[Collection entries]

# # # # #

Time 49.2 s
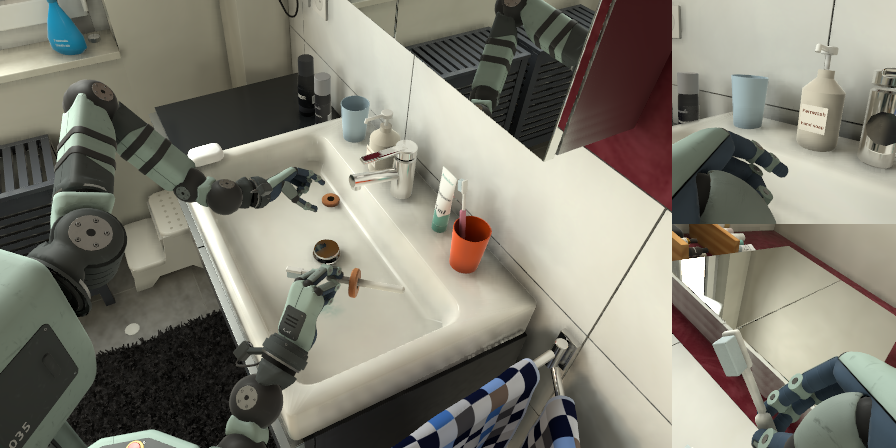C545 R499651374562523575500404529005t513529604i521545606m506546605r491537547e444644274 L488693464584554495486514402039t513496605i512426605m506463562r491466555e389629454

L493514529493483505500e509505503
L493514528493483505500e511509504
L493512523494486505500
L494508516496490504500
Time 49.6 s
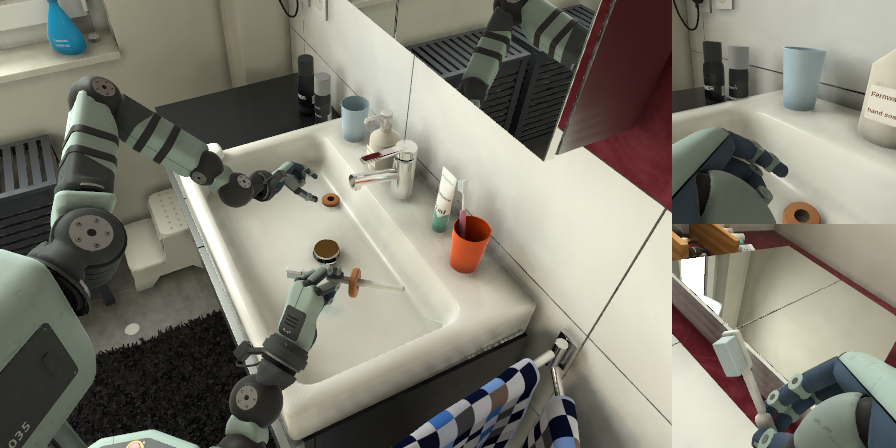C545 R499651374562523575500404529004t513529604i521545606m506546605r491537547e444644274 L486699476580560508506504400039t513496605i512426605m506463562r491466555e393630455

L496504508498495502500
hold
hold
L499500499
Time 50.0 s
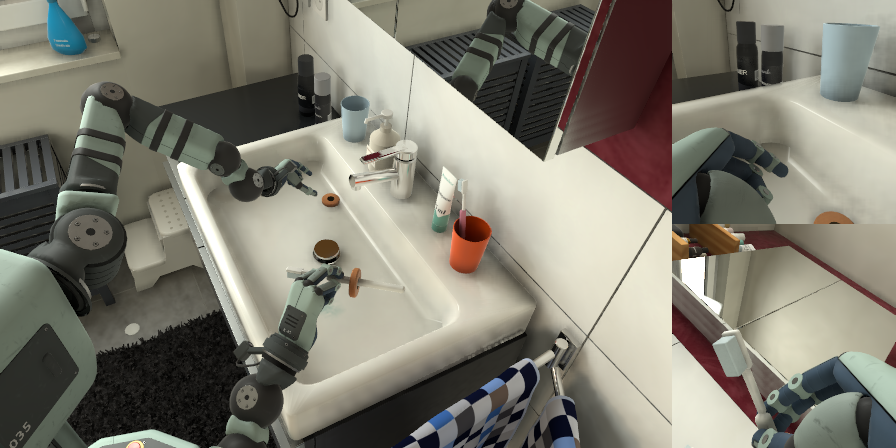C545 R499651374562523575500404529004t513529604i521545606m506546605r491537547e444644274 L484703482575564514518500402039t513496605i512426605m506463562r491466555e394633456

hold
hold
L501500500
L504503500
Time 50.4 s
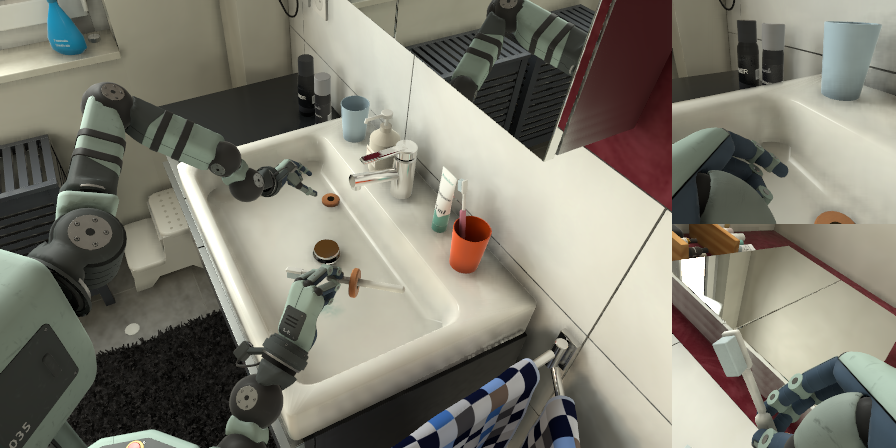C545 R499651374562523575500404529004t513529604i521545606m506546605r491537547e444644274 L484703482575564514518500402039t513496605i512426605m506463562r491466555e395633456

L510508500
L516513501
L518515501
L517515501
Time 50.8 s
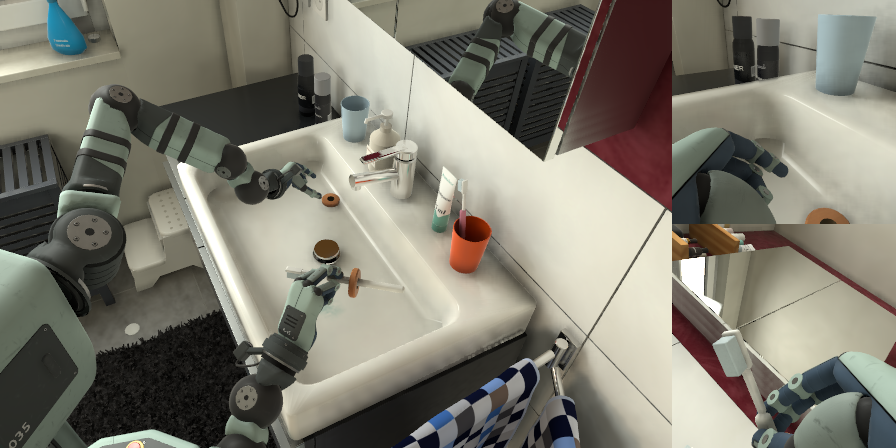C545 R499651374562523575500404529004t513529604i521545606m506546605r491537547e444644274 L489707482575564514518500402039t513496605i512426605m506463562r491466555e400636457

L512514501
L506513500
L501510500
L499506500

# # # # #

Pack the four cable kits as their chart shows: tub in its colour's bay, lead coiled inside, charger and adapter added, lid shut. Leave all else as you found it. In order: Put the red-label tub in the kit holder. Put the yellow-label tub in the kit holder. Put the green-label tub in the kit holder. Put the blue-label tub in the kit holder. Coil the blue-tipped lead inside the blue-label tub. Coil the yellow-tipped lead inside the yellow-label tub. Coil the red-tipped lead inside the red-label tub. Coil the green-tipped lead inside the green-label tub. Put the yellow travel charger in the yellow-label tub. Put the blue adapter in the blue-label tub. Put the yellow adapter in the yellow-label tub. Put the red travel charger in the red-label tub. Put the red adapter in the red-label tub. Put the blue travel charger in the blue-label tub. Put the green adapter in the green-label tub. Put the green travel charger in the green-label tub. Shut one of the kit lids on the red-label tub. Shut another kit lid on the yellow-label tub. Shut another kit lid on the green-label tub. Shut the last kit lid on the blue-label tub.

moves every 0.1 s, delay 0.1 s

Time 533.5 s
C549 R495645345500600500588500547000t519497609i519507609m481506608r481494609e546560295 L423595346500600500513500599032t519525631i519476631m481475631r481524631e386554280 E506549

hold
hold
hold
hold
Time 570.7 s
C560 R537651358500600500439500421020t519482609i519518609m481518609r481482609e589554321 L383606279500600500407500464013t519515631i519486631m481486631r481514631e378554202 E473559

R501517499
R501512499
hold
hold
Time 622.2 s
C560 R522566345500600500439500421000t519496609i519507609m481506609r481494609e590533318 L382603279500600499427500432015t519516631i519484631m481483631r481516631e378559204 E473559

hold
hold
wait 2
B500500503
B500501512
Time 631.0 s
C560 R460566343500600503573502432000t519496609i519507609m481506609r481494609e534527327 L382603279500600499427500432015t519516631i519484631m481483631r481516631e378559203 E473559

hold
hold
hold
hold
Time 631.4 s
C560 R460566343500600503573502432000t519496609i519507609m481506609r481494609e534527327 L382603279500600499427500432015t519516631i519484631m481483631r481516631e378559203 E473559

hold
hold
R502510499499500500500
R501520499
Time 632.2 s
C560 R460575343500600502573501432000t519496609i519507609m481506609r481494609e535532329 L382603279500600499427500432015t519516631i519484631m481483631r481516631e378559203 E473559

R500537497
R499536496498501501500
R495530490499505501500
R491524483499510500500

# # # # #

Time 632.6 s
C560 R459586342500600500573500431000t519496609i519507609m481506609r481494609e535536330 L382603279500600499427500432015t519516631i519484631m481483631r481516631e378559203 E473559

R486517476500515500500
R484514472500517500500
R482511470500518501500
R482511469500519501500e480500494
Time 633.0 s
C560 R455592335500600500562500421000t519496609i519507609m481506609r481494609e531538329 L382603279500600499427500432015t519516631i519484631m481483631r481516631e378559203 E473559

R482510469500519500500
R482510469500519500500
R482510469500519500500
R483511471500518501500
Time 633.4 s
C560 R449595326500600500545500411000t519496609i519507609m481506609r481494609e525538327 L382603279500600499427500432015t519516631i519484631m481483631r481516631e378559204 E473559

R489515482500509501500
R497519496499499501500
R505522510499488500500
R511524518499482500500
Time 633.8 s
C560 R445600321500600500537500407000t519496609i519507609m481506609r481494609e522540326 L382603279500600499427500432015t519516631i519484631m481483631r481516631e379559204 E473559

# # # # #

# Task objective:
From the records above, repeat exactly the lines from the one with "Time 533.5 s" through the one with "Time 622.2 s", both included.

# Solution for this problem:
Time 533.5 s
C549 R495645345500600500588500547000t519497609i519507609m481506608r481494609e546560295 L423595346500600500513500599032t519525631i519476631m481475631r481524631e386554280 E506549

hold
hold
hold
hold
Time 570.7 s
C560 R537651358500600500439500421020t519482609i519518609m481518609r481482609e589554321 L383606279500600500407500464013t519515631i519486631m481486631r481514631e378554202 E473559

R501517499
R501512499
hold
hold
Time 622.2 s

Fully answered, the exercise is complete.